This Is It


On a gloriously sunny morning, I went through the main gates of the Inn of Court. With the hall to one side and a square to the other, I walked until the shade of a single tree stood firm against the imposing buildings. I looked up at its leaves and then the dappled sunlight on the courtyard. Two Oak Court had daunting stone steps leading to the wooden door of the chambers. I wore black shoes, a cheap dark suit and white shirt. Adjusting the knot of my maroon tie, I paused as the steps loomed before me. I walked up with eyes fixed on the barristers’ names on the hand-painted board. Steadying my breathing, I felt calm. I had to perform under pressure this time. Inside, I walked down a narrow corridor and by the deserted waiting room. A greying clerk in his late forties smiled.

“Hello, what can I do for you Sir?”

“I’m here for a pupillage interview.”

“Ah yes, Mr Stanford? Please wait over here.”

I sat in a room with about half a dozen chairs lining the walls and old law reports hugging the shelves. Expensive-looking paintings of the Inn of Court adorned the walls. I was called into the interview and questioned by a panel of barristers, more about personal opinions than anything else. A big thing in the newspapers that week was company directors being fat cats. They asked for my view and I said they weren’t paid enough, provided that their companies exceeded profit targets. I may well have been a peasant without two pennies to rub together, but it was all very well received by the clearly rich barristers. A few hours after I got back to the flat, the telephone rang.

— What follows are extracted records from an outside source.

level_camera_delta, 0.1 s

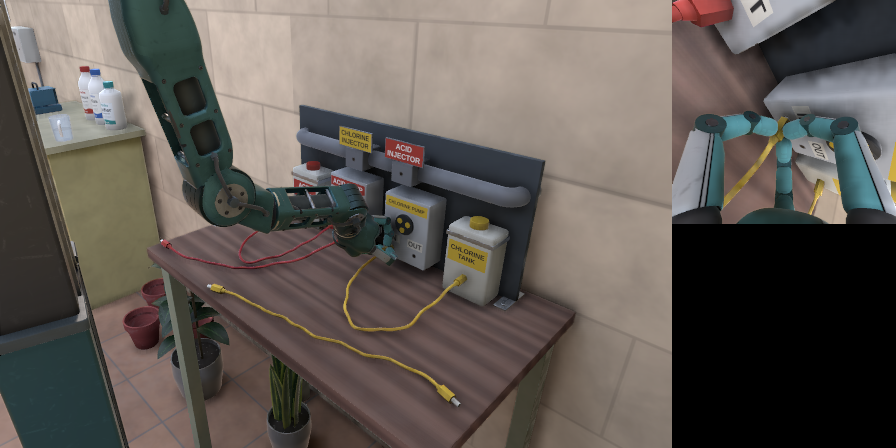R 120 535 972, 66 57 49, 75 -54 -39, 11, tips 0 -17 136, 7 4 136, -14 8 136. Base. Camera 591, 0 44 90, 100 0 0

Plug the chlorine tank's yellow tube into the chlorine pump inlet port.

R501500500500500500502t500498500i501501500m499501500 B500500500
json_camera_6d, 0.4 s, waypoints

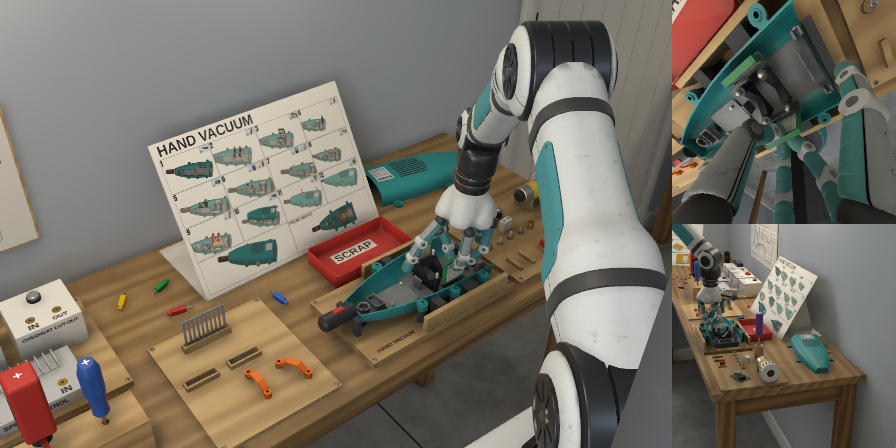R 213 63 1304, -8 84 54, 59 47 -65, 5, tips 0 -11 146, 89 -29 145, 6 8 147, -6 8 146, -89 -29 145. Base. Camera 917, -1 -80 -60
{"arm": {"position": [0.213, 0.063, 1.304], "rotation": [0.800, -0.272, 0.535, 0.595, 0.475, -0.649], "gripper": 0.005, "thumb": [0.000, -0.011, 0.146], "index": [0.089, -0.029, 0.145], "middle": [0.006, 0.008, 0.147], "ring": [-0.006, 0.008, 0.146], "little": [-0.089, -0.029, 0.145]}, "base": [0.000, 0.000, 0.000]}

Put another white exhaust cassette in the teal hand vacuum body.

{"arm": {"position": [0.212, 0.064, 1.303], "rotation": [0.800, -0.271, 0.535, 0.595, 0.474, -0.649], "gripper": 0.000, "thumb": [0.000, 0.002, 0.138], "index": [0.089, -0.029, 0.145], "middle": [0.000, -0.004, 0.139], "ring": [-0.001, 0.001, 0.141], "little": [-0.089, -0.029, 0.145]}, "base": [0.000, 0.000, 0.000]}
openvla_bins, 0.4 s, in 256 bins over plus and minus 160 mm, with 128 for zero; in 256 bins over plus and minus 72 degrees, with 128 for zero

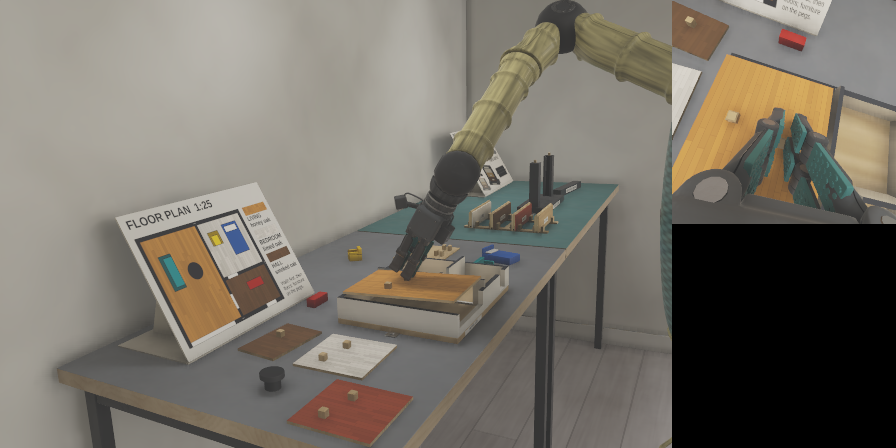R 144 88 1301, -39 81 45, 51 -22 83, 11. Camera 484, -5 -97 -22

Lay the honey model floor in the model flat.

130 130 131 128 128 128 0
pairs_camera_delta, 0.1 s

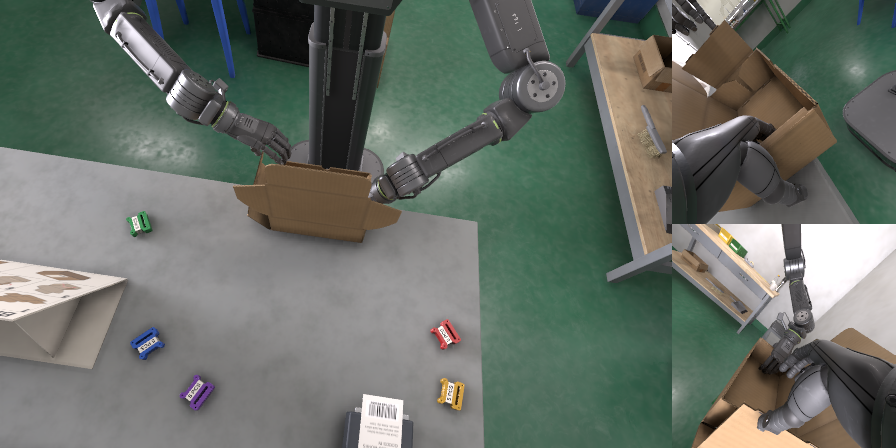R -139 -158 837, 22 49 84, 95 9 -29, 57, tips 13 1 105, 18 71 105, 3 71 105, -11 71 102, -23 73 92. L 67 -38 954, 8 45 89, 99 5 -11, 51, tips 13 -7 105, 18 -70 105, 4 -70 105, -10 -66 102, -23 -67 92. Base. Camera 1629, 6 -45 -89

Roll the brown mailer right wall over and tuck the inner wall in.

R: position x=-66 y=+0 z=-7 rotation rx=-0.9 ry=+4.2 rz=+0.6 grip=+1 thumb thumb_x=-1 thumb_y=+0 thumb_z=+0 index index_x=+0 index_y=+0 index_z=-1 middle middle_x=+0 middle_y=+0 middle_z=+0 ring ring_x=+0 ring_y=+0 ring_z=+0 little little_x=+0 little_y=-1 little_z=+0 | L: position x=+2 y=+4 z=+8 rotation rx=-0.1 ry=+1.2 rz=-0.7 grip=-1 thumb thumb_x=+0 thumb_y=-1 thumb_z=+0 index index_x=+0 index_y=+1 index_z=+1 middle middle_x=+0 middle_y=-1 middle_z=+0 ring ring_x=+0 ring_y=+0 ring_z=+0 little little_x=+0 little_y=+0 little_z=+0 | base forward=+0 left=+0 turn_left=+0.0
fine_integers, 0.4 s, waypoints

“Hello, this is Timothy Haddon. I’m a barrister from Two Oak Court in London… Yes, nice to speak to you again. We have rejected all the pupillage candidates except you. But this does not mean you are being offered a pupillage. You will have to attend chambers for two days and pass a written assessment before any offer is made. So, when are you available?”

We worked out the arrangements and the conversation ended. I was overjoyed! This was what I’d worked so hard for. And I was going to grab the opportunity with both hands.